Chapter 3 Our Platform
3.4 Resource Management and Scheduling
When the issues of real design are discussed, the problem of limited resource must be paid attention to. Thus, a resource scheduler must exist. In this case study, we must concern memory scheduling and FFT scheduling. When modeling a system without infinite resource, we get the more realistic result from simulation after constructing the mechanism.
First of all, we establish a model of resource scheduler to handle resource request in the system model. In the model of resource scheduler, we use mutexes to decide which process gets the resource. A mutex represents a resource available in our scheduler model. When a process requests a resource, the scheduler decides that the process gets resource or not. If there is any resource, the process gets resource;
otherwise, the process gets no resource. While the process completes its work about the resource, it usually releases the resource. However, if we would like to transfer the resource and some things sticking the resource to another process, we transfer the resource to the budgeted process. For example, a process may want to transfer the memory and the data in the memory to another process. The transformation is budgeted when designing the system. We will give an example below.
In Figure 15, a mutex represent a resource and a man in the figure represents a process. We will use figures of this style to illustrate our mechanism of memory scheduling.
Figure 15 Motions of resource scheduler I
As shown in Figure 16, when a process requests a memory, the scheduler checks whether there is memory available or not. If there is memory available, the scheduler gives the process a grant to use a memory.
Figure 16 Motions of resource scheduler II
After the process which gets resource in last step completes its work about the resource, it transfers the resource to the budgeted process. This movement transfers
not only the memory but also the data in the memory. Figure 17 depicts it.
Figure 17 Motions of resource scheduler III
As shown in Figure 18, the process with a grant requests another and the scheduler gives a grant to it. Whether a process owns any memory or not, it can always request memory. The scheduler gives it a grant when there is a memory available.
As shown in Figure 19, the scheduler can handle the requests of two processes at the same time. Besides, if any process requests a memory now, the scheduler does not reply until there is a memory released. While the process gets no response, it stops its work.
Figure 19 Motions of resource scheduler V
The example in Figure 20 depicts the model of scheduler. The other resources scheduling can completely imitate this form. In the figure, the F1 block and the F2 block are general processes and the FFT1 block and the FFT2 block represent the processes with FFT functions. We assume there is only a FFT block in hardware in the example. First, FFT1 request the FFT block in hardware and get grant. Second, FFT2 request the FFT block in hardware, gets no grant, and wait that until there is a FFT block in hardware available in the system. Third, the FFT1 complete its work about FFT function and release the FFT block in hardware and FFT2 gets the grant and starts their work.

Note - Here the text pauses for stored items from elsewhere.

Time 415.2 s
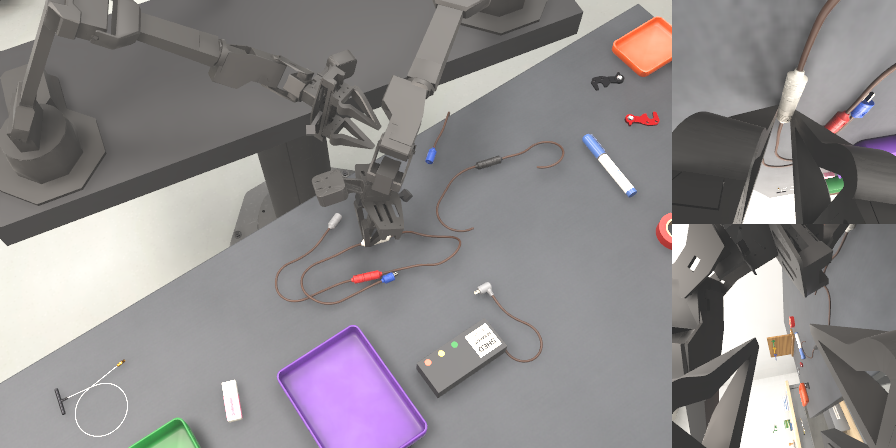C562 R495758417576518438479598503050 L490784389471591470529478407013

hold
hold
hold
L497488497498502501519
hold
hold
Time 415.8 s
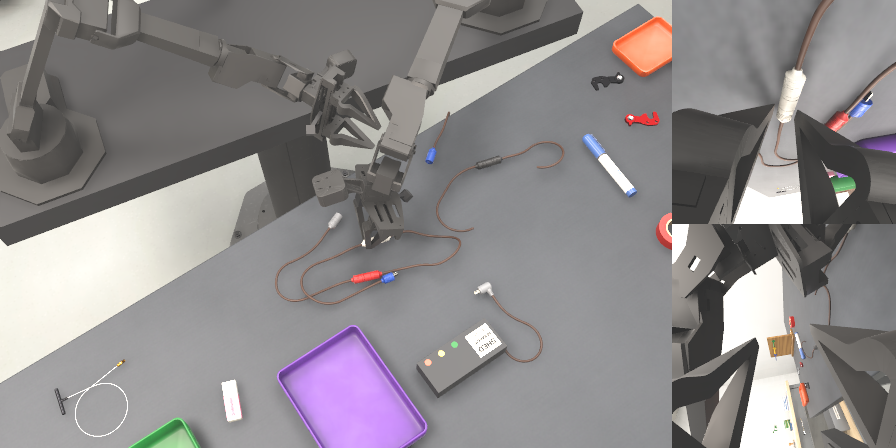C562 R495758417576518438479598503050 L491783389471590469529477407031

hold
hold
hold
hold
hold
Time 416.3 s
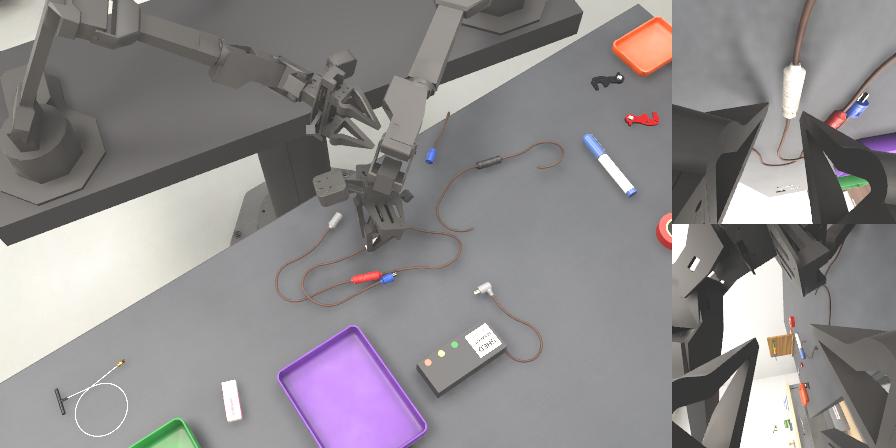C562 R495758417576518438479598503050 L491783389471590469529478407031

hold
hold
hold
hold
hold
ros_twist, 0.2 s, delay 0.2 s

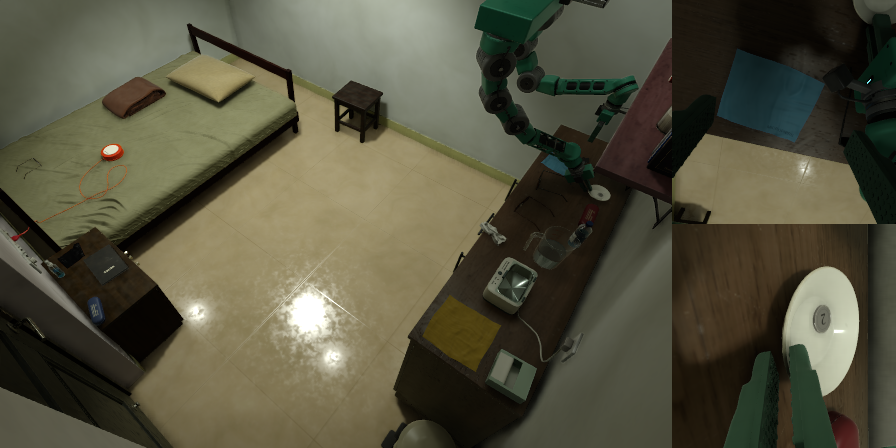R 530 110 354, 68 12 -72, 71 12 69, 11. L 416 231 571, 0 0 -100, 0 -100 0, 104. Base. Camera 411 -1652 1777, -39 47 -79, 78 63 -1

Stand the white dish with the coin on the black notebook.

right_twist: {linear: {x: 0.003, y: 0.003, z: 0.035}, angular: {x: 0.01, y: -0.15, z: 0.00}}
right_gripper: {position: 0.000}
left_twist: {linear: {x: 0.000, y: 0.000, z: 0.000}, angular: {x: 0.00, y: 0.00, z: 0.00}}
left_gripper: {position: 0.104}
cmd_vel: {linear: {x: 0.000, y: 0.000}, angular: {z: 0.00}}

Figure 20 The model of resource scheduling
SC_MODULE(sched)
Figure 21 The pseudo-code of resource scheduler
Figure 21 shows the code pattern of a scheduler written in SystemC. The SC_MODULE in Figure 21 has three sub-functions Request, Release, and Proc. The
object constructor of SystemC describes that Proc is put in an independent thread.
Then, the Proc finds next job to execute, signal grant event and wait release event.
When a process wants to request a resource, it calls the request function. The request function pushes a job to queue and wait for grant event. Then, when it completes its work about the resource, it calls the release function.
Therefore, we use the mechanism above-mentioned to model our scheduler.
The code in Figure 22 is the pattern of a process connecting to a scheduler written in SystemC. The process requests the hardware resource, waits the grant, computes its function, and releases the hardware resource.
SC_MODULE(estimation) {
port<tlm_get_if<packet> > input;
port<tlm_put_if<packet> > output;
port<sched> fft_sched;
Figure 22 SystemC code of timed functional model with resource scheduling
About the OFDM system used at this case study, there are two aspects we concern about scheduling: FFT scheduling and memory scheduling. We will make a
detailed description with two figures, Figure 23 and Figure 24, below.
Figure 23 depicts the mechanism’s operation of memory scheduling at our case study.
We describe how it works in an iteration below. There are several steps in an iteration.
At first, we always give the delay element a grant of one unit memory, and the first arrow points out the transaction. When the whole system starts, the process “Guard”
request one unit memory. The second arrow points out this transaction. It starts to computer its result when getting the grant of one unit memory. After finishing its work, it transfers its result and the grant of the memory which it got to “Coarse-signal detection”, “Estimation”, and “Fine signal detection”. Then, the process
“Coarse-signal detection” starts to work and request another unit memory to store data, and the third arrow points out the transaction. There the process “Coarse signal detection” can not use the memory which the process “Guard” to store its output because the result of the process “Guard” is used by the two other processes, the process “Estimation” and the process “Fine signal detection”. Then, the result of
“Coarse signal detection” and that memory are transferred to the process “Estimation”
after “Coarse signal detection” finishes its work. Thus the process “Estimation” uses the memory got by “Guard” and “Coarse-signal detection” to finish its work. “Fine signal detection” does too. “Estimation” transfer its data and the memory got from
“Coarse signal detection” to “Fine signal detection”. Finally, the fourth arrow points out that the process “Fine signal detection” finish its work and release the two memories got form the process “Estimation”.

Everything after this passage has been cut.